Fundamentally, Analysis Services serves as a semantic layer (see below for further discussion of a semantic layer). Because the business intelligence industry now embraces an array of technology choices, sometimes it seems like a semantic layer is no longer valued like it once was. Well, my opinion is that for many businesses, a semantic layer is tremendously important to support the majority of business users who do *not* want to do their own data wrangling, data prep, and data modeling activities.

We (I) spend so much time thinking about the Brave New World of massive blobs of semi-structured data that it’s a good idea to step back every once in a while and remember that yes, there is a need for sanitized, easy-to-consume data which answers known business questions.  The percentage of people at a company willing to create an R or Python notebook or run a MapReduce job is typically well under 5%.

The Case For Self-Service BI

Matt Allington makes the case for self-service BI:

Success or failure of Enterprise BI can be shown as a continuum.
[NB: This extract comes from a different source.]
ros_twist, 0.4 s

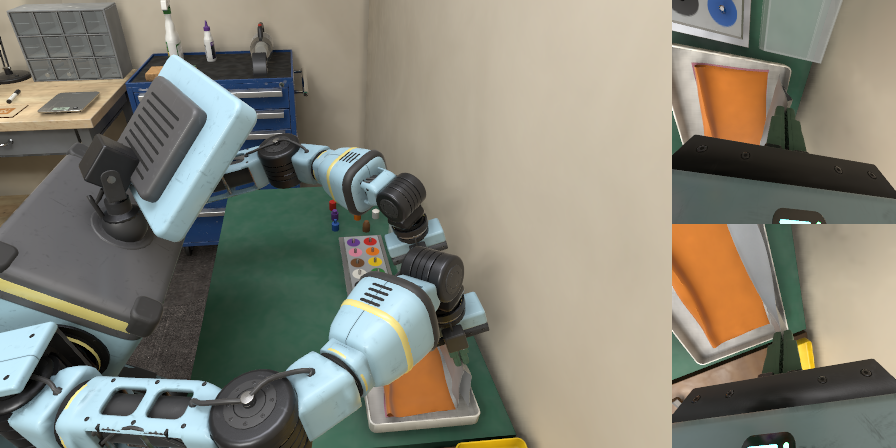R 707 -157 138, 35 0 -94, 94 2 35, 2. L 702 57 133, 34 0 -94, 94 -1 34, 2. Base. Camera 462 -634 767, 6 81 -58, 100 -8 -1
The 5 sample points I call out (from best to worst) are:

  1. It adds lots of value to lots of people.
  2. It’s OK, lots of “export to Excel”
  3. Some use, but not worth the cost
  4. It is a failure and it is written off
  5. It is a failure but you keep it.

Note what I list as the worst possible outcome.  The solution is no good, and no one does anything about it.  This is much worse than writing it off as a failure as you can’t move on if you don’t accept you have a problem.

This is a provocative article with some good comments.  I’ve mixed emotions about this, as I see Matt’s point and agree with him in the hypothetical scenario, but it’s really easy for business users to get the wrong answers from self-service tools (e.g., introducing hidden cartesian products or not applying all business rules to calculations) and give up on the product.  That might be a function of me doing it wrong and I’ll cop to that if so, but I think that self-service BI needs a “You must be this tall to ride” sign.

Row-Level Security With Reporting Services

Paul Turley discusses combining row-level security, SQL Server Reporting Services, and SQL Server Analysis Services:

In every data source connection string, you can add a simple expression that maps the current Windows username to the CUSTOMDATA property of the data source provider.  This works in SSRS embedded data sources, shared data sources, in a SharePoint Office Data Connecter (ODC) file and in a SharePoint BISM connection file.  In each case, the syntax should be the similar.  Here is my shared data source on the SSRS 2016 report server

This is pretty snazzy.  Paul goes into good detail on the topic, so read the whole thing.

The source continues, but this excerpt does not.